How do you add css to a Kotlin JS project?
Asked Answered
C

2

8

I created a new Kotlin/JS Gradle project using the wizard in IntelliJ.

I'm unclear how I'm supposed to add css to the project. The documentation explains how to enable css webpack support, but it doesn't actually say how to add the css file into your project (i.e., how to use the file).

For example, in a normal project, you would just import it in a javascript file. Since I am writing in Kotlin, how do I do it now?

Calderon answered 24/1, 2021 at 21:58 Comment(3)
Actually it does.Abscission
The documentation explains exactly how to use the CSS: kotlinlang.org/docs/reference/… . Did you follow it thoroughly?Abscission
Updated link: kotlinlang.org/docs/js-project-setup.html#cssLivestock
G
11

The current documentation is not very precise about this. There are actually two cases:

Importing CSS from existing packages

You can pretty easily import CSS files from other Node-modules using the require() function:

import kotlinext.js.require
import kotlinx.browser.document
import react.dom.h1
import react.dom.render

fun main() {
    require("bootstrap/dist/css/bootstrap.css")
    render(document.getElementById("root")) {
        h1 { +"Hello"}
    }
}

For this to work, you need to specify cssSupport.enabled = true in your Gradle build, just like described in the documentation. CSS imported this way will be processed by Webpack.

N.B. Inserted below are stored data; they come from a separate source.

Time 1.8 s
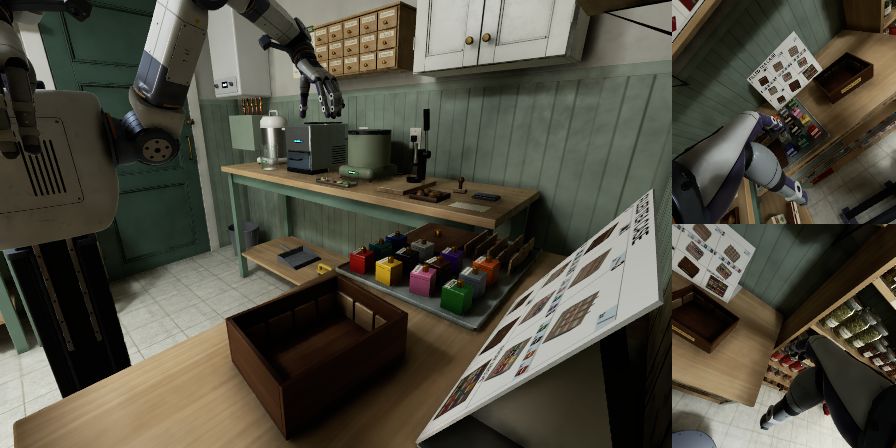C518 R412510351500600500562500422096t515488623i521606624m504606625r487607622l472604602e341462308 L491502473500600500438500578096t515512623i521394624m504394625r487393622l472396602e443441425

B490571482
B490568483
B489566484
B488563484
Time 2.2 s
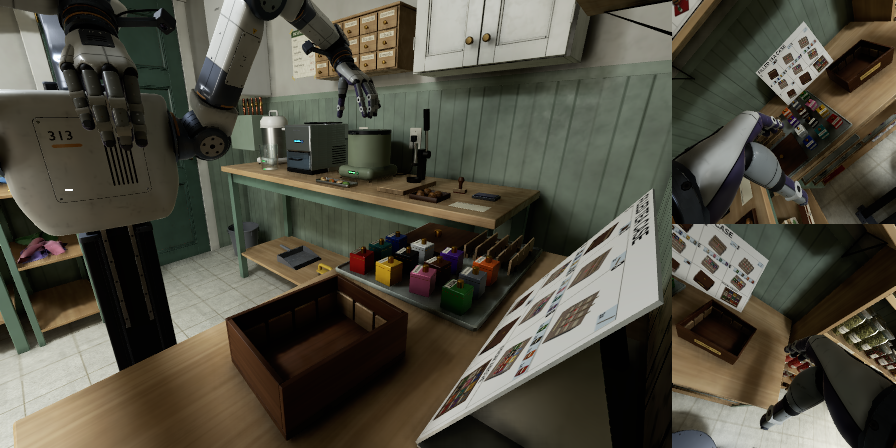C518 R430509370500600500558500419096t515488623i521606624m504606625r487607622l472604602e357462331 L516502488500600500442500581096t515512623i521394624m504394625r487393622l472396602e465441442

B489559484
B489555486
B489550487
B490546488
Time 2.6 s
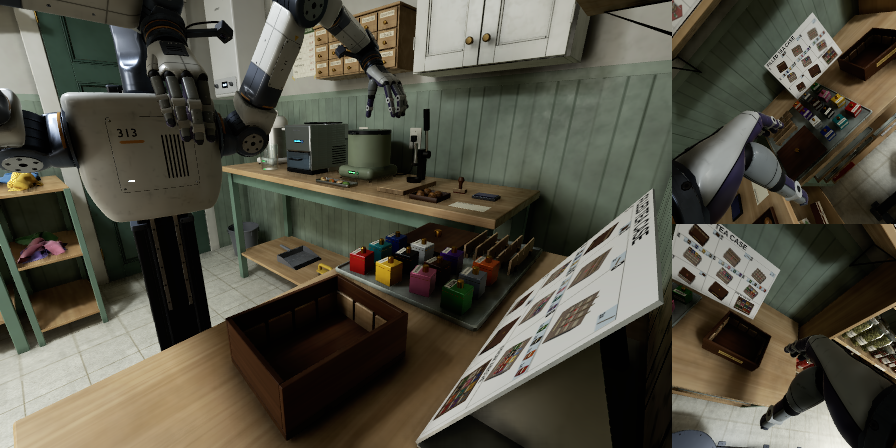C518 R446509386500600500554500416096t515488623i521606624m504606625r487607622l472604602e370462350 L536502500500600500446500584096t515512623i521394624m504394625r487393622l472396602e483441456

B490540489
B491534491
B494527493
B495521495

Incorporating your own CSS into the Webpack build

This seems to be a bit tricky right now. The KotlinJS plugin doesn't copy any resources to the Webpack's build directory (build/js/packages/<project_name>) by default and I didn't find any obvious configuration option for this. To solve it, you have to tell Webpack where it can find your styles:

Create webpack.conf.d directory in project's root and put inside some JS file containing:

config.resolve.modules.push("<your_stylesheet_dir>");

This config will be picked up by the KotlinJS plugin and merged into the generated build/js/packages/<project_name>/webpack.config.js. With this configuration you can just require() project's styles like in the example above. It is kind of mentioned in the documentation.

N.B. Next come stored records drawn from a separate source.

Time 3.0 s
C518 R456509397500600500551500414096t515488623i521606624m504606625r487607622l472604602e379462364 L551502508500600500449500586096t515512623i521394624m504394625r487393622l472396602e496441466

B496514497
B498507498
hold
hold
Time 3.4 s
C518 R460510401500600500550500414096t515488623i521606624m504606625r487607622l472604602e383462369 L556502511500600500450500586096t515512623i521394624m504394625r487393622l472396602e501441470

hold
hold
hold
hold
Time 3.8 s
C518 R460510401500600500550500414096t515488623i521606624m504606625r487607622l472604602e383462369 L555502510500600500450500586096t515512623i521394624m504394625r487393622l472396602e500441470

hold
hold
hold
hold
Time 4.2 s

Alternatively you can tweak the Gradle build, so it copies the stylesheets into the Webpack's build dir:

task("copyStylesheets", Copy::class) {
    from(kotlin.sourceSets["main"].resources) {
        include("styles/**")
    }
    into("${rootProject.buildDir}/js/packages/${kotlin.js().moduleName}")
    // kotlin { js { moduleName = "xyz" }} has to be set for this to work 
}
tasks.withType(org.jetbrains.kotlin.gradle.tasks.KotlinJsDce::class) {
    dependsOn("copyStylesheets")
}
Gomez answered 13/2, 2021 at 15:46 Comment(2)
You can use into("${rootProject.buildDir}/js/packages/${rootProject.name}-${project.name}") to avoid setting moduleNameCusco
In my system, using kotlin multiplatform, everything you place inside jsMain/resources is automatically copied to build/js/packages/<project_name>/kotlinCusco
W
0

Simply sticking a CSS file into main/resources and referencing it in index.html worked for both browserDevelopmentRun and serving the production build, statically. The CSS file appears in build/distributions.

My build:

kotlin("js") version "1.7.20"

index.html

<link rel="stylesheet" href="index.css">

index.css is in the same resource folder as index.html.

This also works for images anything else, apparently.